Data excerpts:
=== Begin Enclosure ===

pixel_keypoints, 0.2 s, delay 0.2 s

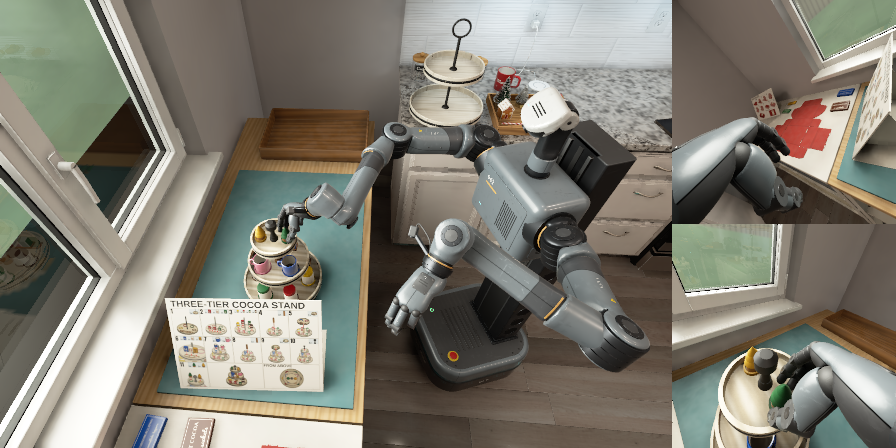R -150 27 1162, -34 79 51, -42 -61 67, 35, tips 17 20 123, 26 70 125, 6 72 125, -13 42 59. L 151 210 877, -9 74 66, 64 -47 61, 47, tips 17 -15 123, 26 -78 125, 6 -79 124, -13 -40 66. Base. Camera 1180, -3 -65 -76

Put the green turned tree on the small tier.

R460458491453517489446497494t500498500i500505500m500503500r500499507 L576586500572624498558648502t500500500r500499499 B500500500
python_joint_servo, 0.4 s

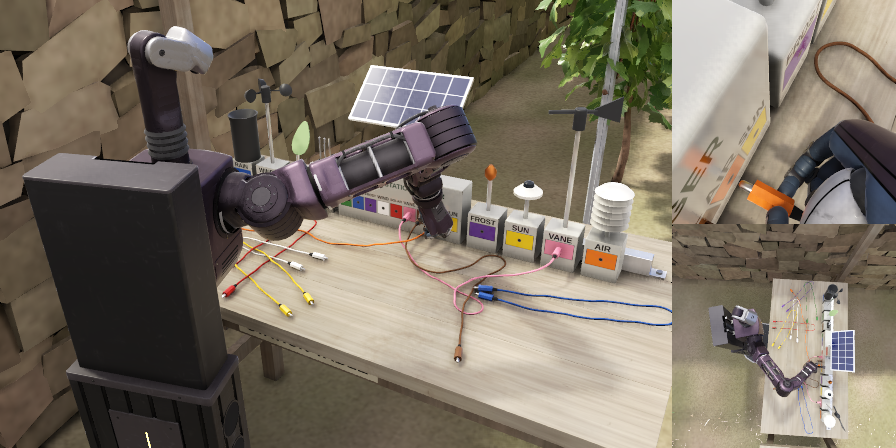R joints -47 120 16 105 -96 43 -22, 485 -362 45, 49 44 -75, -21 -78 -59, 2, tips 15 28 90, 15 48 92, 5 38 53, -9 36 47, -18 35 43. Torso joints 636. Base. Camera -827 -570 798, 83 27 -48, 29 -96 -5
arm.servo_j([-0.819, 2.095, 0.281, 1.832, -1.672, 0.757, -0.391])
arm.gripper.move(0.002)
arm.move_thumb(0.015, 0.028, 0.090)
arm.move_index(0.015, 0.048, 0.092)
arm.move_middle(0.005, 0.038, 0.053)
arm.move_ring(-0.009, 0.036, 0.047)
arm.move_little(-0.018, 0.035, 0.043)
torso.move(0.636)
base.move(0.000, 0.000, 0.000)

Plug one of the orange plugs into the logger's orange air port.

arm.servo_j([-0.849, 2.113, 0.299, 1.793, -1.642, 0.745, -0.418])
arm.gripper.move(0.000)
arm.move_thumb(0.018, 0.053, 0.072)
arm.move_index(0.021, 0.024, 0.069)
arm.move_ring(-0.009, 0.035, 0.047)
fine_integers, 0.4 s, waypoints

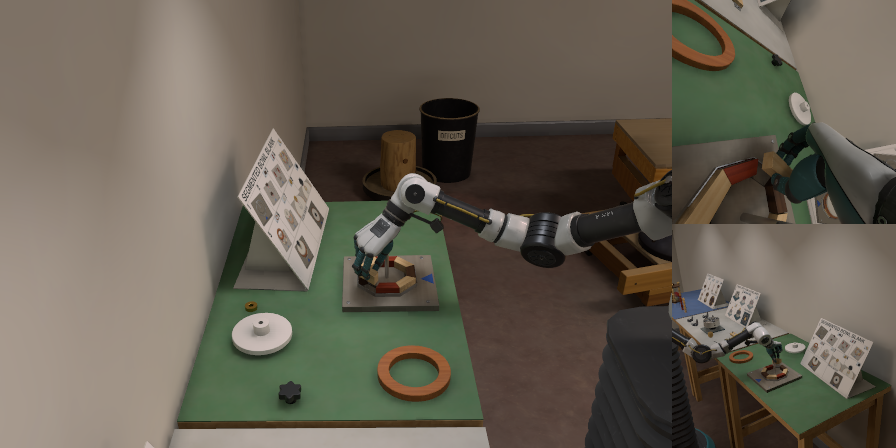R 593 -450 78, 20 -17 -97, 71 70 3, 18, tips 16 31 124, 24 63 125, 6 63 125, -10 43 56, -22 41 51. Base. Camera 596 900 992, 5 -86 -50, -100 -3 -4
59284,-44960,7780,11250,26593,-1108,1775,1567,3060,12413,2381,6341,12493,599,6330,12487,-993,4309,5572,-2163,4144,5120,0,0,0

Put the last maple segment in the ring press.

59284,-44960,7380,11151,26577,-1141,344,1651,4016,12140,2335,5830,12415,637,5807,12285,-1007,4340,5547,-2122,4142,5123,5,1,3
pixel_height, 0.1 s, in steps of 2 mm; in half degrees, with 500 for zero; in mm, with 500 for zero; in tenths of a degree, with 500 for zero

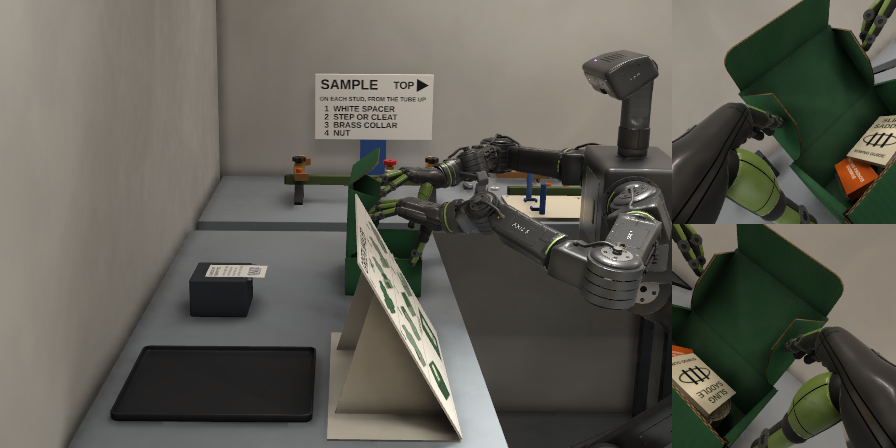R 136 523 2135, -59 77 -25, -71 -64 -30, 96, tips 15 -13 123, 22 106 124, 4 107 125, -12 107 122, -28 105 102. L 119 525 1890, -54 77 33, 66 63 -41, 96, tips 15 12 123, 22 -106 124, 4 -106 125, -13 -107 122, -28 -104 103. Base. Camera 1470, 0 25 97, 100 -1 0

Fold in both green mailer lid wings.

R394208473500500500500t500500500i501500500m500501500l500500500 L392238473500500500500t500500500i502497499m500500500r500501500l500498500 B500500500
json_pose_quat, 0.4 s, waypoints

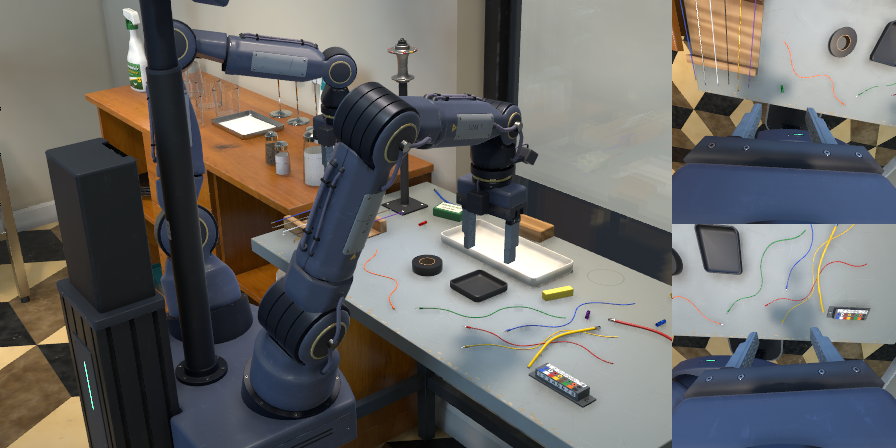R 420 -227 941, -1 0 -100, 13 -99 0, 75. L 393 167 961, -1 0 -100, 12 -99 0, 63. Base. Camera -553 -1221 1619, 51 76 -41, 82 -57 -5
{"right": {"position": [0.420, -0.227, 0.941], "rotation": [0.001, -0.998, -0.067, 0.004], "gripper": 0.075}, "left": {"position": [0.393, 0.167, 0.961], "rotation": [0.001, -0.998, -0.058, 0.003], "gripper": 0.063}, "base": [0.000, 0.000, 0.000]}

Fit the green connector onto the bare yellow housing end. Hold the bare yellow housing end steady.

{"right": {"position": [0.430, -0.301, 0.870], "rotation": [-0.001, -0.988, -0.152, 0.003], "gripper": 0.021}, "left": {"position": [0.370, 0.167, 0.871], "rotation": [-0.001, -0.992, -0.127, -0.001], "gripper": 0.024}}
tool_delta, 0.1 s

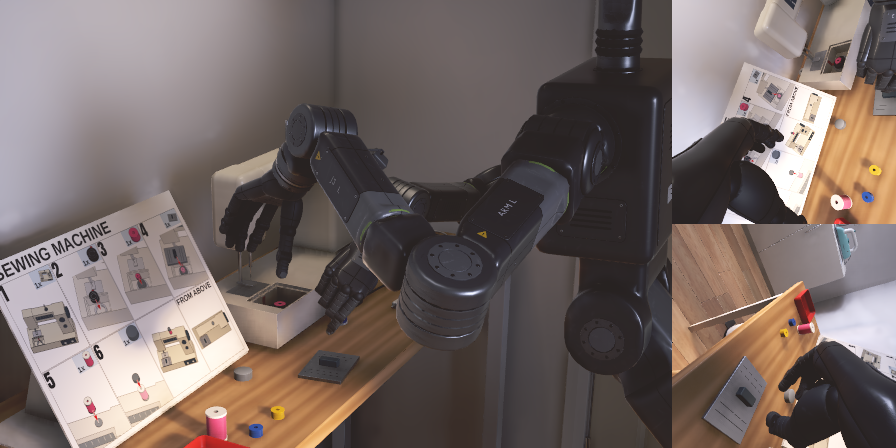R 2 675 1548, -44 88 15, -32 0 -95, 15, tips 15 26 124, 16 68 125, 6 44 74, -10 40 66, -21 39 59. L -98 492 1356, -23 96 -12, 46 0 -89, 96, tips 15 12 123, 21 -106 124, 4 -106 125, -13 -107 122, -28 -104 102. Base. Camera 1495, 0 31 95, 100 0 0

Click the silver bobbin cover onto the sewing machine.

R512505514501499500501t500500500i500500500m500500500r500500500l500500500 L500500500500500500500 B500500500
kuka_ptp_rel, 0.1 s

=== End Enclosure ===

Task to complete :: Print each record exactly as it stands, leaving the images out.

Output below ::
pixel_keypoints, 0.2 s, delay 0.2 s

R -150 27 1162, -34 79 51, -42 -61 67, 35, tips 17 20 123, 26 70 125, 6 72 125, -13 42 59. L 151 210 877, -9 74 66, 64 -47 61, 47, tips 17 -15 123, 26 -78 125, 6 -79 124, -13 -40 66. Base. Camera 1180, -3 -65 -76

Put the green turned tree on the small tier.

R460458491453517489446497494t500498500i500505500m500503500r500499507 L576586500572624498558648502t500500500r500499499 B500500500
python_joint_servo, 0.4 s

R joints -47 120 16 105 -96 43 -22, 485 -362 45, 49 44 -75, -21 -78 -59, 2, tips 15 28 90, 15 48 92, 5 38 53, -9 36 47, -18 35 43. Torso joints 636. Base. Camera -827 -570 798, 83 27 -48, 29 -96 -5
arm.servo_j([-0.819, 2.095, 0.281, 1.832, -1.672, 0.757, -0.391])
arm.gripper.move(0.002)
arm.move_thumb(0.015, 0.028, 0.090)
arm.move_index(0.015, 0.048, 0.092)
arm.move_middle(0.005, 0.038, 0.053)
arm.move_ring(-0.009, 0.036, 0.047)
arm.move_little(-0.018, 0.035, 0.043)
torso.move(0.636)
base.move(0.000, 0.000, 0.000)

Plug one of the orange plugs into the logger's orange air port.

arm.servo_j([-0.849, 2.113, 0.299, 1.793, -1.642, 0.745, -0.418])
arm.gripper.move(0.000)
arm.move_thumb(0.018, 0.053, 0.072)
arm.move_index(0.021, 0.024, 0.069)
arm.move_ring(-0.009, 0.035, 0.047)
fine_integers, 0.4 s, waypoints

R 593 -450 78, 20 -17 -97, 71 70 3, 18, tips 16 31 124, 24 63 125, 6 63 125, -10 43 56, -22 41 51. Base. Camera 596 900 992, 5 -86 -50, -100 -3 -4
59284,-44960,7780,11250,26593,-1108,1775,1567,3060,12413,2381,6341,12493,599,6330,12487,-993,4309,5572,-2163,4144,5120,0,0,0

Put the last maple segment in the ring press.

59284,-44960,7380,11151,26577,-1141,344,1651,4016,12140,2335,5830,12415,637,5807,12285,-1007,4340,5547,-2122,4142,5123,5,1,3
pixel_height, 0.1 s, in steps of 2 mm; in half degrees, with 500 for zero; in mm, with 500 for zero; in tenths of a degree, with 500 for zero

R 136 523 2135, -59 77 -25, -71 -64 -30, 96, tips 15 -13 123, 22 106 124, 4 107 125, -12 107 122, -28 105 102. L 119 525 1890, -54 77 33, 66 63 -41, 96, tips 15 12 123, 22 -106 124, 4 -106 125, -13 -107 122, -28 -104 103. Base. Camera 1470, 0 25 97, 100 -1 0

Fold in both green mailer lid wings.

R394208473500500500500t500500500i501500500m500501500l500500500 L392238473500500500500t500500500i502497499m500500500r500501500l500498500 B500500500
json_pose_quat, 0.4 s, waypoints

R 420 -227 941, -1 0 -100, 13 -99 0, 75. L 393 167 961, -1 0 -100, 12 -99 0, 63. Base. Camera -553 -1221 1619, 51 76 -41, 82 -57 -5
{"right": {"position": [0.420, -0.227, 0.941], "rotation": [0.001, -0.998, -0.067, 0.004], "gripper": 0.075}, "left": {"position": [0.393, 0.167, 0.961], "rotation": [0.001, -0.998, -0.058, 0.003], "gripper": 0.063}, "base": [0.000, 0.000, 0.000]}

Fit the green connector onto the bare yellow housing end. Hold the bare yellow housing end steady.

{"right": {"position": [0.430, -0.301, 0.870], "rotation": [-0.001, -0.988, -0.152, 0.003], "gripper": 0.021}, "left": {"position": [0.370, 0.167, 0.871], "rotation": [-0.001, -0.992, -0.127, -0.001], "gripper": 0.024}}
tool_delta, 0.1 s

R 2 675 1548, -44 88 15, -32 0 -95, 15, tips 15 26 124, 16 68 125, 6 44 74, -10 40 66, -21 39 59. L -98 492 1356, -23 96 -12, 46 0 -89, 96, tips 15 12 123, 21 -106 124, 4 -106 125, -13 -107 122, -28 -104 102. Base. Camera 1495, 0 31 95, 100 0 0

Click the silver bobbin cover onto the sewing machine.

R512505514501499500501t500500500i500500500m500500500r500500500l500500500 L500500500500500500500 B500500500
kuka_ptp_rel, 0.1 s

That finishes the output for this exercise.